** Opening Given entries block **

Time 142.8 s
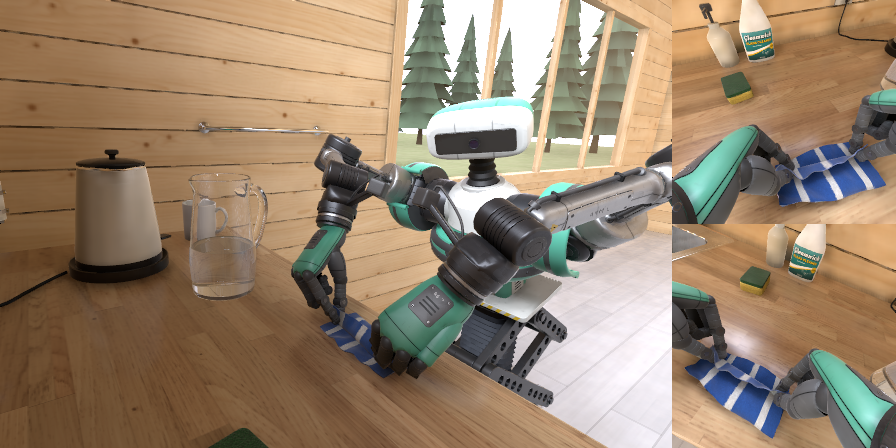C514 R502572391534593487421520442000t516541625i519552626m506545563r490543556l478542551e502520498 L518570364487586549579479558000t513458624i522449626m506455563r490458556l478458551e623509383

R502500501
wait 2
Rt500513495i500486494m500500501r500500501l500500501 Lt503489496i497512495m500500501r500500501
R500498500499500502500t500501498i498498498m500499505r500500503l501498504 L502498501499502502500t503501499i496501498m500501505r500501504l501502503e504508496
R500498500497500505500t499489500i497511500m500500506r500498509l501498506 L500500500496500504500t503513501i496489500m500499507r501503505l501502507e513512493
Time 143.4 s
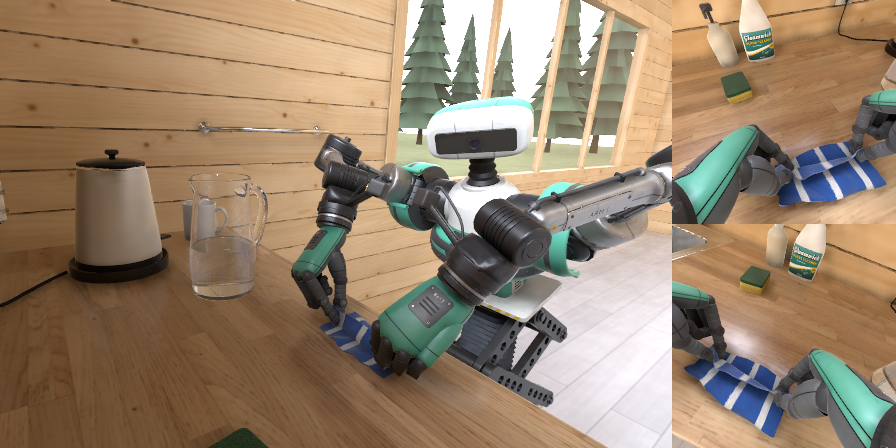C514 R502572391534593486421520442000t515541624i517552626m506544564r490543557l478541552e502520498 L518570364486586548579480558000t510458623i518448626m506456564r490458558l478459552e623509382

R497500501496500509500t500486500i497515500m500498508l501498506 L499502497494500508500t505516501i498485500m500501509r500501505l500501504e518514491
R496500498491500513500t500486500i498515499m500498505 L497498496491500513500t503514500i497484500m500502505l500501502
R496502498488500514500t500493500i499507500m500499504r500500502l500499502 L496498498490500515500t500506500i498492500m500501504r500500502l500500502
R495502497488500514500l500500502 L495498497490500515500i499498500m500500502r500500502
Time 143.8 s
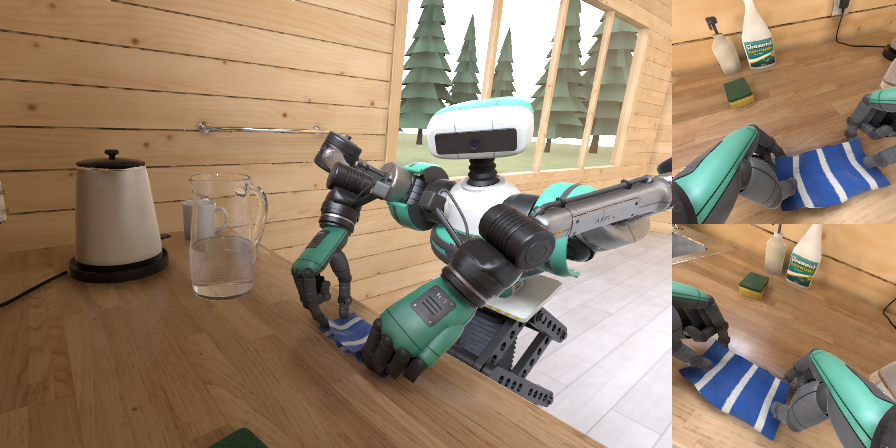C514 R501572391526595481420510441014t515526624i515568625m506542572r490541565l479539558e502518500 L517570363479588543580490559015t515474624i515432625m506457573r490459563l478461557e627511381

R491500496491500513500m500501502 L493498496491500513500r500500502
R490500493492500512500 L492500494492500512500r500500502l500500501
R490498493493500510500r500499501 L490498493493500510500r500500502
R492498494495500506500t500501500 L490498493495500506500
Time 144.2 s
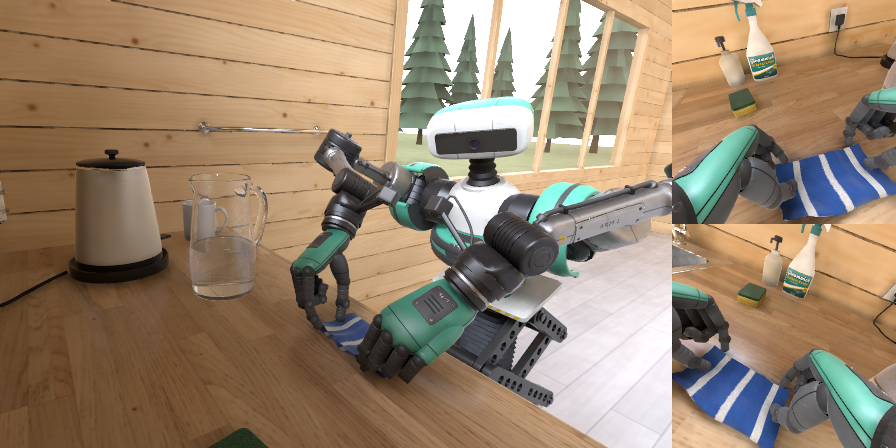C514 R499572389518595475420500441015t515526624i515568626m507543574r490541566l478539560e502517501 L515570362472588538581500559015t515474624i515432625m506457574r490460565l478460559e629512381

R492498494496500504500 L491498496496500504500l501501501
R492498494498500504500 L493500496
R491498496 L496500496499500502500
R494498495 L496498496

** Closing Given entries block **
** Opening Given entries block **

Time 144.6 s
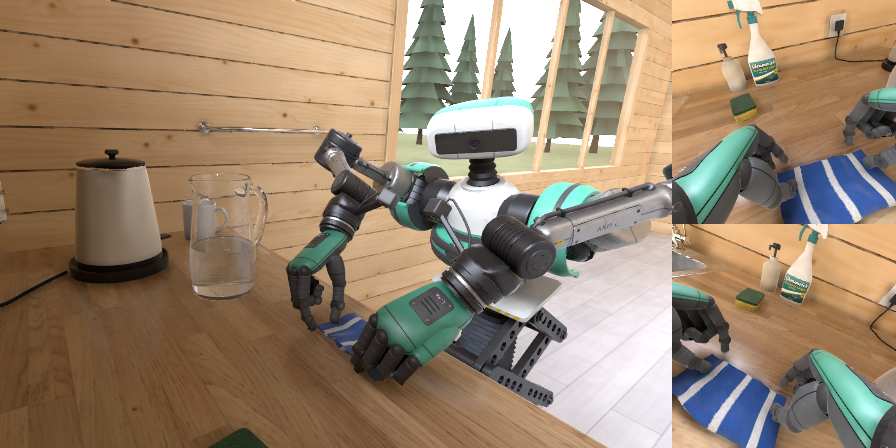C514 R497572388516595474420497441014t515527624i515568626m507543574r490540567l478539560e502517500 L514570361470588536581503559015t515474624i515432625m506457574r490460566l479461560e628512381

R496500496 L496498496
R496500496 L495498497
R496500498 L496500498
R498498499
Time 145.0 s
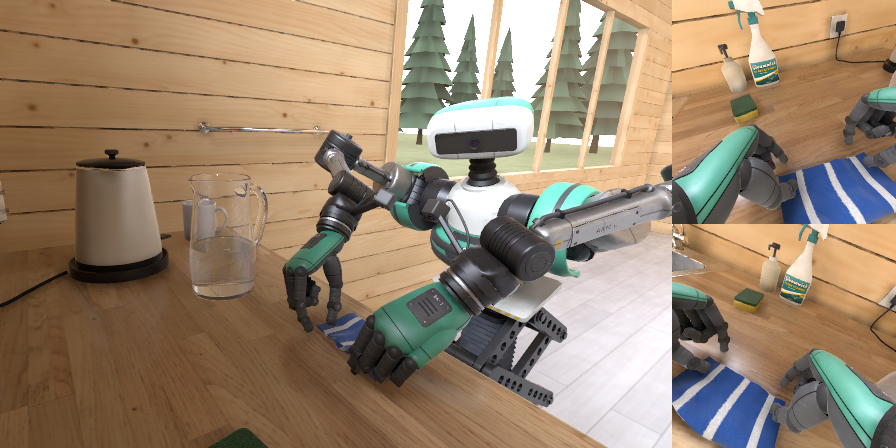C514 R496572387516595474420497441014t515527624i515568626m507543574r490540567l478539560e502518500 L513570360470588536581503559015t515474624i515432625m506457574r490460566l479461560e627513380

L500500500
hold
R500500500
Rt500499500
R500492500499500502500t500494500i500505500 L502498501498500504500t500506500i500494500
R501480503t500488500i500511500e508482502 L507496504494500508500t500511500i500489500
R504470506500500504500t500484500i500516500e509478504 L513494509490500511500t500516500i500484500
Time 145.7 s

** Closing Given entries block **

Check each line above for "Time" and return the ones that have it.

Time 142.8 s
Time 143.4 s
Time 143.8 s
Time 144.2 s
Time 144.6 s
Time 145.0 s
Time 145.7 s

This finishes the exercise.